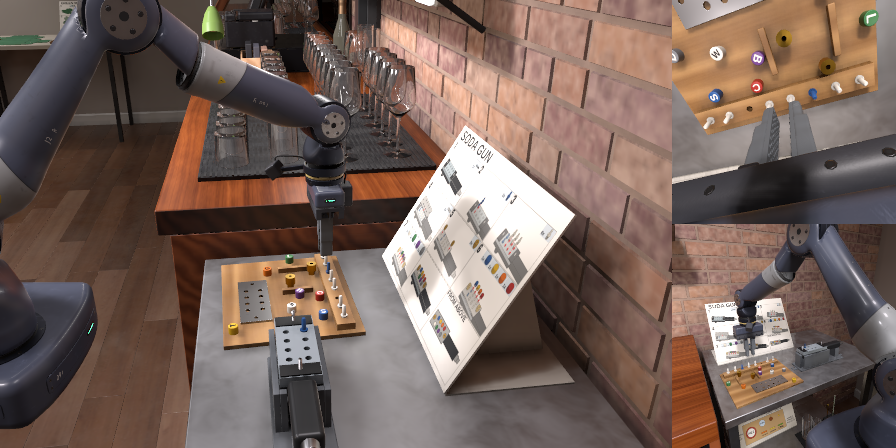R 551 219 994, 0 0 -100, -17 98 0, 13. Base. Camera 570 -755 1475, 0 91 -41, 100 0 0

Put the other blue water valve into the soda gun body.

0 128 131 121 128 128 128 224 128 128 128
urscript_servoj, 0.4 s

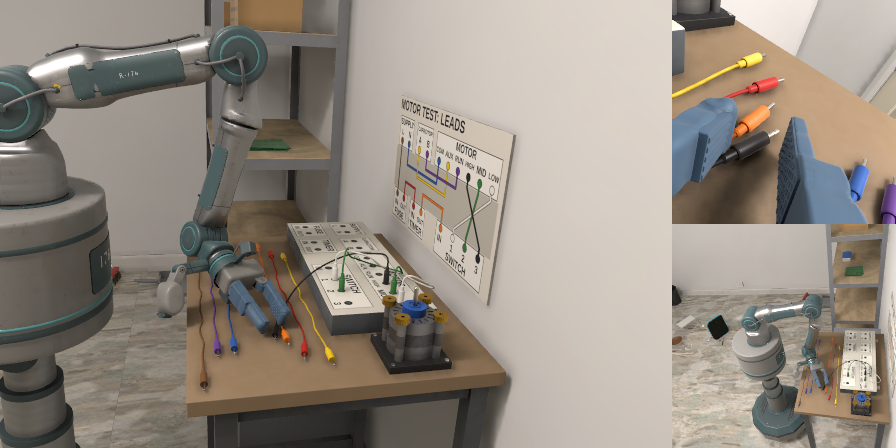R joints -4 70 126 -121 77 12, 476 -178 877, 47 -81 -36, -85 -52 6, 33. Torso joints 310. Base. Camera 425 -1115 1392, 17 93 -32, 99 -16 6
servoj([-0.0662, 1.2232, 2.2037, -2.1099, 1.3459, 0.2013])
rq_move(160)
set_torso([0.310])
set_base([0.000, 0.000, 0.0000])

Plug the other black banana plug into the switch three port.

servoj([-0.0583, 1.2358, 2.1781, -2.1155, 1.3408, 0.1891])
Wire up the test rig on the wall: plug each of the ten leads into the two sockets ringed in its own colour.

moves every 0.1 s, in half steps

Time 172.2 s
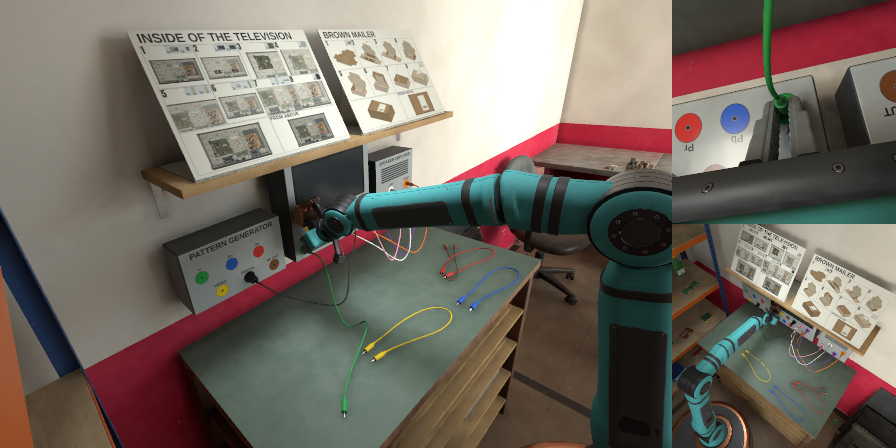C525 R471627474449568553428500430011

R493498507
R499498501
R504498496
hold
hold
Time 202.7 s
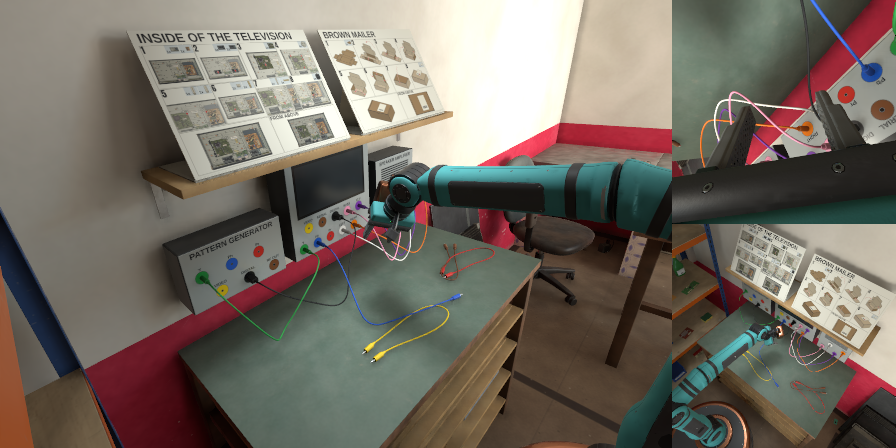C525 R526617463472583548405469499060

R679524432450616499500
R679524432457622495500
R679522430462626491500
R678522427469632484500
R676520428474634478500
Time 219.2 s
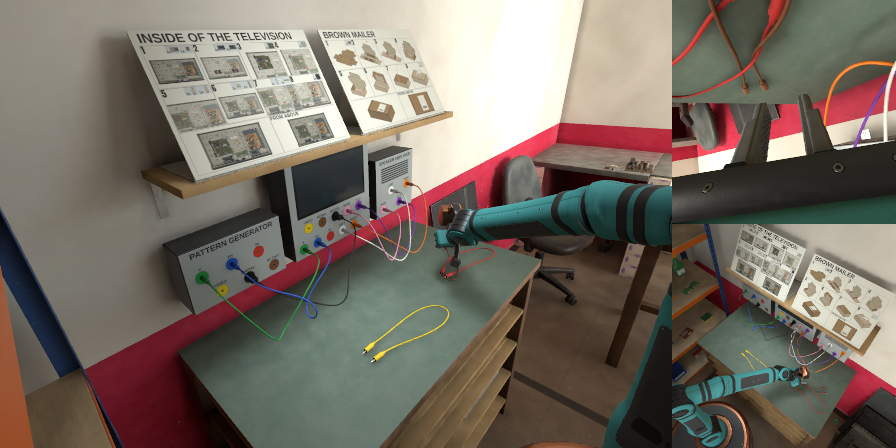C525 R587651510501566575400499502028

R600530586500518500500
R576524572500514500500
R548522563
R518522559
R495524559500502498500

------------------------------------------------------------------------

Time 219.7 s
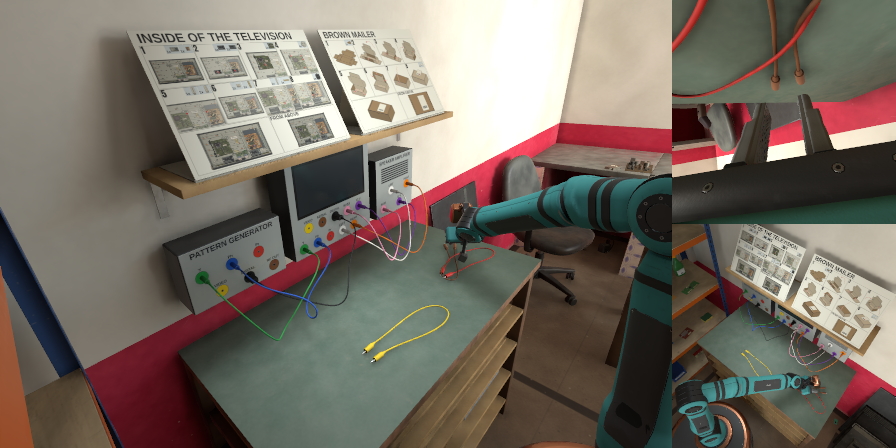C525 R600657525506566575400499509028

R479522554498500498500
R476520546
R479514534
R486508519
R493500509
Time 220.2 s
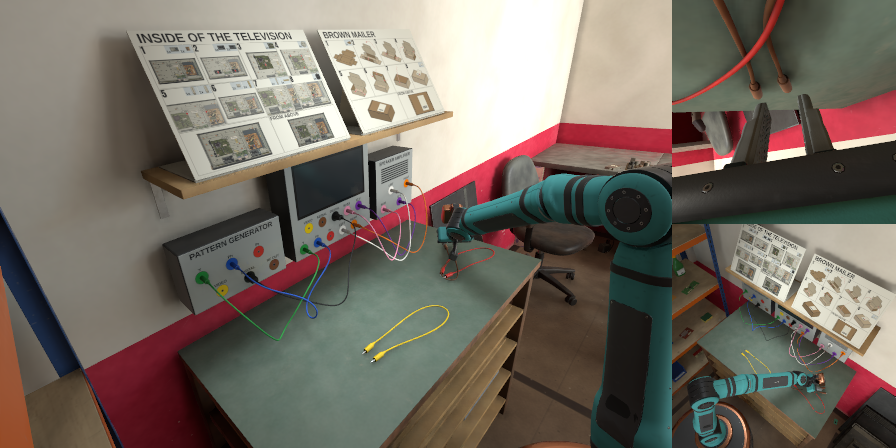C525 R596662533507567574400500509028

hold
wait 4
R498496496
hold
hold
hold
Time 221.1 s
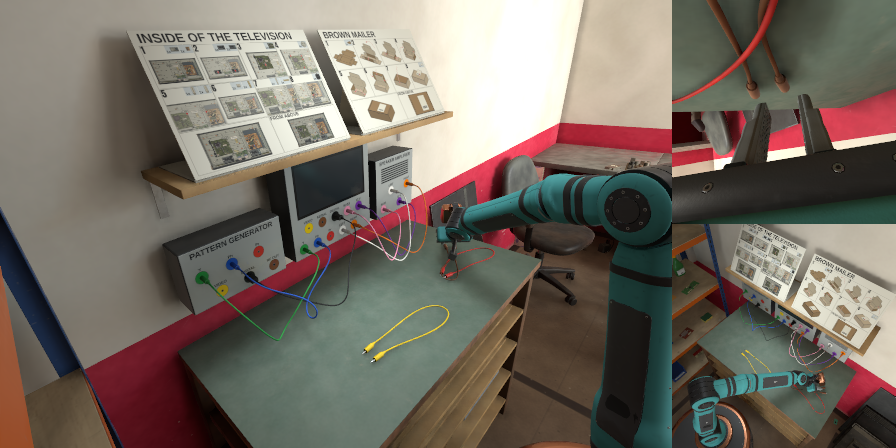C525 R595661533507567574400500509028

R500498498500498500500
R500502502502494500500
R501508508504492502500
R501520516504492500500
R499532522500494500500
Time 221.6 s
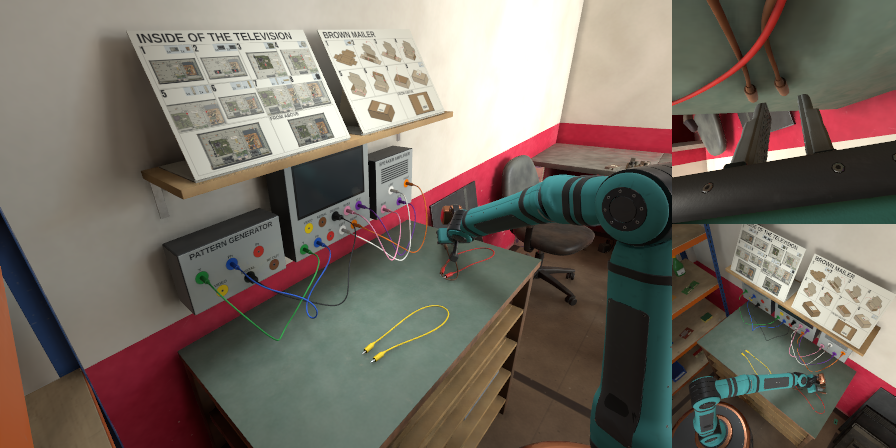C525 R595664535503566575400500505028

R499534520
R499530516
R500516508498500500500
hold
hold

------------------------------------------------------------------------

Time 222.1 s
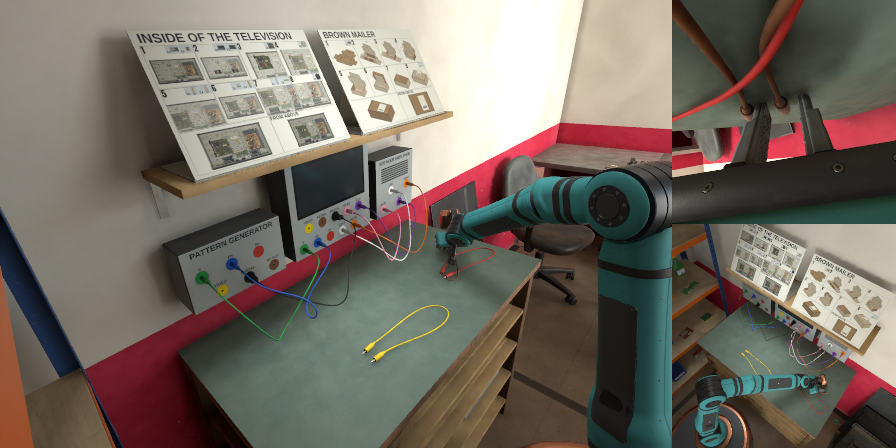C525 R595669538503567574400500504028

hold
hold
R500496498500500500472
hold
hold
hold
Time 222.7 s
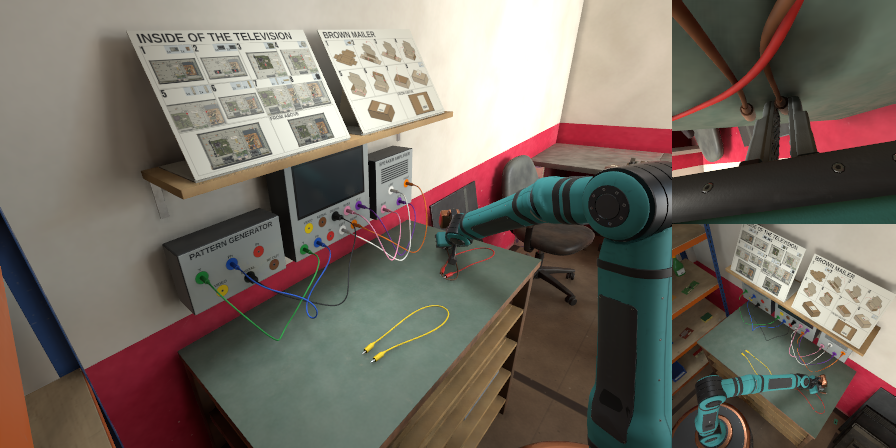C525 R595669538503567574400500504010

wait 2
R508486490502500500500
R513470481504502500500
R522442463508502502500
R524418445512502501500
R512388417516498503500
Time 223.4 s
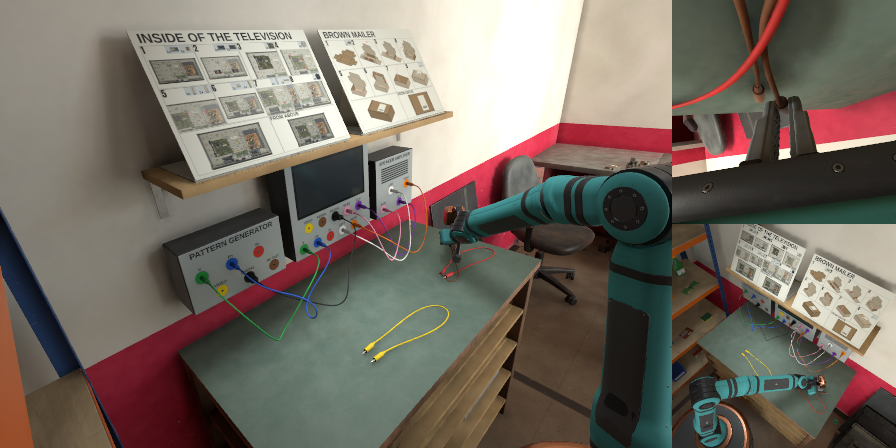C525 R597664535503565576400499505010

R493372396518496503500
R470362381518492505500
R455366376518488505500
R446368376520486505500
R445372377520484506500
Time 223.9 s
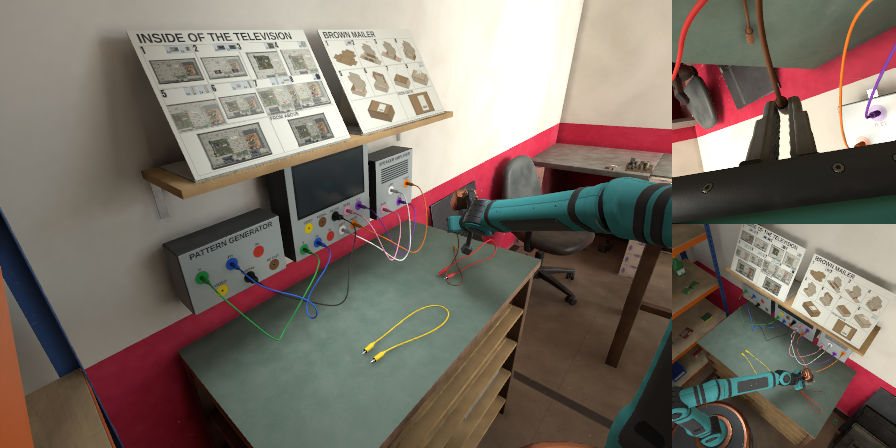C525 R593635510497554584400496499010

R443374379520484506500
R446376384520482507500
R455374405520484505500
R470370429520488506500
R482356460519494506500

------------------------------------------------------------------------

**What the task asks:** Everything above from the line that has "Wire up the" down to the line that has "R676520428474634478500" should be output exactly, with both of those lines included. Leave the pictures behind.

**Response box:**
Wire up the test rig on the wall: plug each of the ten leads into the two sockets ringed in its own colour.

moves every 0.1 s, in half steps

Time 172.2 s
C525 R471627474449568553428500430011

R493498507
R499498501
R504498496
hold
hold
Time 202.7 s
C525 R526617463472583548405469499060

R679524432450616499500
R679524432457622495500
R679522430462626491500
R678522427469632484500
R676520428474634478500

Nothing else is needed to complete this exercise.